A unified quantum theory incorporating the four fundamental forces of nature is one of the major open problems in physics. The Standard Model combines electro-magnetism, the strong force and the weak force, but ignores gravity. The quantization of gravity is therefore a necessary first step to achieve a unified quantum theory. The Einstein equations are the Euler-Lagrange equations of the Einstein-Hilbert functional and quantization of a Lagrangian theory requires to switch from a Lagrangian view to a Hamiltonian view. In a ground breaking paper Arnowitt, Deser and Misner expressed the Einstein-Hilbert Lagrangian in a form which allowed to derive a corresponding Hamilton function by applying the Legendre transformation. However, since the Einstein-Hilbert Lagrangian is singular, the Hamiltonian description of gravity is only correct if two additional constraints are satisfied, namely, the Hamilton constraint and the diffeomorphism constraint. Dirac proved how to quantize a constrained Hamiltonian system - at least in principle - and his method has been applied to the Hamiltonian setting of gravity. In the general case, when arbitrary globally hyperbolic spacetime metrics are allowed, the problem turned out to be extremely difficult and solutions could only be found by assuming a high degree of symmetry.
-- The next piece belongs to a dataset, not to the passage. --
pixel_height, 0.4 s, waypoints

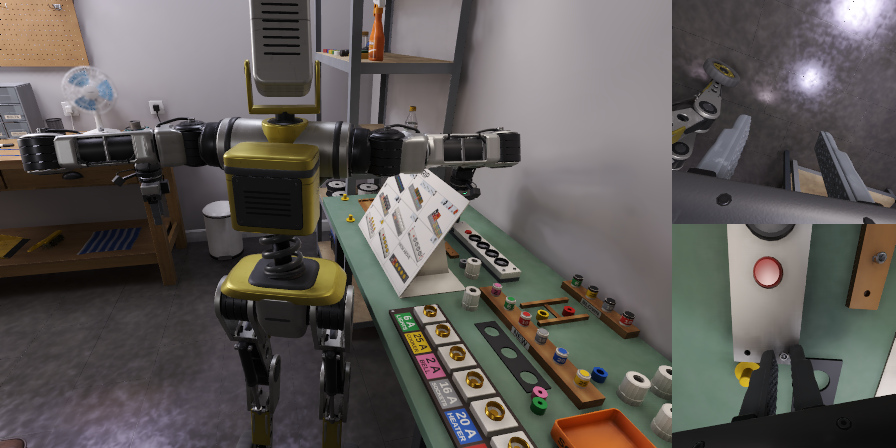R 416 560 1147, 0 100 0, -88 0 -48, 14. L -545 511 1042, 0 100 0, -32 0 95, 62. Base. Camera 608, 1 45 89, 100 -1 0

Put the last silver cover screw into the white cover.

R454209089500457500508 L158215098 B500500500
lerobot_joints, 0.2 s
However, we achieved the quantization of gravity for general hyperbolic spacetimes by introducing four new ideas in the process of canonical quantization. The most important one was to eliminate the diffeomorphism constraint by proving that it suffices to consider metrics that split with respect to a fixed global time function and proving that the Euler-Lagrange equations of the Einstein-Hilbert functional derived in this particular class of metrics are still the full Einstein equations. Then after applying the Legendre transformation the only remaining constraint was the Hamilton constraint which was transformed to a hyperbolic equation in a fiber bundle after quantization. We were then able to define a symplectic vector space and apply the techniques of algebraic quantum field theory to obtain a CCR representation. After the quantization of gravity we applied similar ideas to the interaction of gravity with a Yang-Mills field by eliminating the Gauss constraint and finally we succeeded to quantize the interaction of gravity with Yang-Mills and spinor fields thereby achieving a unified quantum theory incorporating the four fundamental forces of nature.